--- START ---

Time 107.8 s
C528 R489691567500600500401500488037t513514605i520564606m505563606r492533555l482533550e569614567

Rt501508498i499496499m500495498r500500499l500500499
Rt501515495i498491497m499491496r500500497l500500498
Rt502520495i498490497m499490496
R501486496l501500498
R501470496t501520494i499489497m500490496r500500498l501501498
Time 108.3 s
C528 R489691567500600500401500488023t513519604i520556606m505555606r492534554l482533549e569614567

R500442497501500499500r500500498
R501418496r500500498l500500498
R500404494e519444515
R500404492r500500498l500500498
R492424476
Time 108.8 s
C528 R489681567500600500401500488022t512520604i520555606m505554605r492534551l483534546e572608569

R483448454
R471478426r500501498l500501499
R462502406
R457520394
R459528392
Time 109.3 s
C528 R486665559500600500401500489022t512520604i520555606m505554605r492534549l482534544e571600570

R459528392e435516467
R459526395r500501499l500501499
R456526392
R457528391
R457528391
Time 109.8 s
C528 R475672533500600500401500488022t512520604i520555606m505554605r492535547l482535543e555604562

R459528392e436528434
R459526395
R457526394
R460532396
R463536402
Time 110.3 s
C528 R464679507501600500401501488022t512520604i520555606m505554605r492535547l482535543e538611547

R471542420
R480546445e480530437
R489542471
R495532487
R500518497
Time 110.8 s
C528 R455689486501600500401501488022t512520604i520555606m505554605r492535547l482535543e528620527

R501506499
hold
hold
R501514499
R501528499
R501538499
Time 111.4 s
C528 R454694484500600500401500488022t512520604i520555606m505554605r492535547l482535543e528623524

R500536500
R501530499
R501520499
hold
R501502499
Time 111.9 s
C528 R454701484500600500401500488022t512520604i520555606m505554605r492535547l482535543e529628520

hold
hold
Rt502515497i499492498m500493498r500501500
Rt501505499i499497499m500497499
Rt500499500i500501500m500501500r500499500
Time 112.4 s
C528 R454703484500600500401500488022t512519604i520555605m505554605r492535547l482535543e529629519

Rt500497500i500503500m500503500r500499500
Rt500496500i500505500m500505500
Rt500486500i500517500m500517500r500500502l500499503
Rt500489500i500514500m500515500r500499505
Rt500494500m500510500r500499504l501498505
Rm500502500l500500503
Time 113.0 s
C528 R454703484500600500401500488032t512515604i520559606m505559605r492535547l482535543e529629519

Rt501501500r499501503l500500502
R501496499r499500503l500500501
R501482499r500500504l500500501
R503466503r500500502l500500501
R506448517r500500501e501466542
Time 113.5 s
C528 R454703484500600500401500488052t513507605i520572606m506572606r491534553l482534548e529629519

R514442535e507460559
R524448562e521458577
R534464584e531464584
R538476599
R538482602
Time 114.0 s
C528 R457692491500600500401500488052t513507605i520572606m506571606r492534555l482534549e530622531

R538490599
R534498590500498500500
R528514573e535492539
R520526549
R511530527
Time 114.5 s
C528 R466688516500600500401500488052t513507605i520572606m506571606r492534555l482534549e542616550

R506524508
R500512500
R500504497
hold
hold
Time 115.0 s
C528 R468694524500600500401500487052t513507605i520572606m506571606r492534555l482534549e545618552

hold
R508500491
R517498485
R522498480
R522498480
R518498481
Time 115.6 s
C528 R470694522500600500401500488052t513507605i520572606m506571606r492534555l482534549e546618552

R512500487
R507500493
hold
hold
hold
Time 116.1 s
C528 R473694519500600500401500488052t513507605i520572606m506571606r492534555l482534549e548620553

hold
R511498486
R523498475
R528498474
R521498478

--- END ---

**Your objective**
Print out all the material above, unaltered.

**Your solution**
Time 107.8 s
C528 R489691567500600500401500488037t513514605i520564606m505563606r492533555l482533550e569614567

Rt501508498i499496499m500495498r500500499l500500499
Rt501515495i498491497m499491496r500500497l500500498
Rt502520495i498490497m499490496
R501486496l501500498
R501470496t501520494i499489497m500490496r500500498l501501498
Time 108.3 s
C528 R489691567500600500401500488023t513519604i520556606m505555606r492534554l482533549e569614567

R500442497501500499500r500500498
R501418496r500500498l500500498
R500404494e519444515
R500404492r500500498l500500498
R492424476
Time 108.8 s
C528 R489681567500600500401500488022t512520604i520555606m505554605r492534551l483534546e572608569

R483448454
R471478426r500501498l500501499
R462502406
R457520394
R459528392
Time 109.3 s
C528 R486665559500600500401500489022t512520604i520555606m505554605r492534549l482534544e571600570

R459528392e435516467
R459526395r500501499l500501499
R456526392
R457528391
R457528391
Time 109.8 s
C528 R475672533500600500401500488022t512520604i520555606m505554605r492535547l482535543e555604562

R459528392e436528434
R459526395
R457526394
R460532396
R463536402
Time 110.3 s
C528 R464679507501600500401501488022t512520604i520555606m505554605r492535547l482535543e538611547

R471542420
R480546445e480530437
R489542471
R495532487
R500518497
Time 110.8 s
C528 R455689486501600500401501488022t512520604i520555606m505554605r492535547l482535543e528620527

R501506499
hold
hold
R501514499
R501528499
R501538499
Time 111.4 s
C528 R454694484500600500401500488022t512520604i520555606m505554605r492535547l482535543e528623524

R500536500
R501530499
R501520499
hold
R501502499
Time 111.9 s
C528 R454701484500600500401500488022t512520604i520555606m505554605r492535547l482535543e529628520

hold
hold
Rt502515497i499492498m500493498r500501500
Rt501505499i499497499m500497499
Rt500499500i500501500m500501500r500499500
Time 112.4 s
C528 R454703484500600500401500488022t512519604i520555605m505554605r492535547l482535543e529629519

Rt500497500i500503500m500503500r500499500
Rt500496500i500505500m500505500
Rt500486500i500517500m500517500r500500502l500499503
Rt500489500i500514500m500515500r500499505
Rt500494500m500510500r500499504l501498505
Rm500502500l500500503
Time 113.0 s
C528 R454703484500600500401500488032t512515604i520559606m505559605r492535547l482535543e529629519

Rt501501500r499501503l500500502
R501496499r499500503l500500501
R501482499r500500504l500500501
R503466503r500500502l500500501
R506448517r500500501e501466542
Time 113.5 s
C528 R454703484500600500401500488052t513507605i520572606m506572606r491534553l482534548e529629519

R514442535e507460559
R524448562e521458577
R534464584e531464584
R538476599
R538482602
Time 114.0 s
C528 R457692491500600500401500488052t513507605i520572606m506571606r492534555l482534549e530622531

R538490599
R534498590500498500500
R528514573e535492539
R520526549
R511530527
Time 114.5 s
C528 R466688516500600500401500488052t513507605i520572606m506571606r492534555l482534549e542616550

R506524508
R500512500
R500504497
hold
hold
Time 115.0 s
C528 R468694524500600500401500487052t513507605i520572606m506571606r492534555l482534549e545618552

hold
R508500491
R517498485
R522498480
R522498480
R518498481
Time 115.6 s
C528 R470694522500600500401500488052t513507605i520572606m506571606r492534555l482534549e546618552

R512500487
R507500493
hold
hold
hold
Time 116.1 s
C528 R473694519500600500401500488052t513507605i520572606m506571606r492534555l482534549e548620553

hold
R511498486
R523498475
R528498474
R521498478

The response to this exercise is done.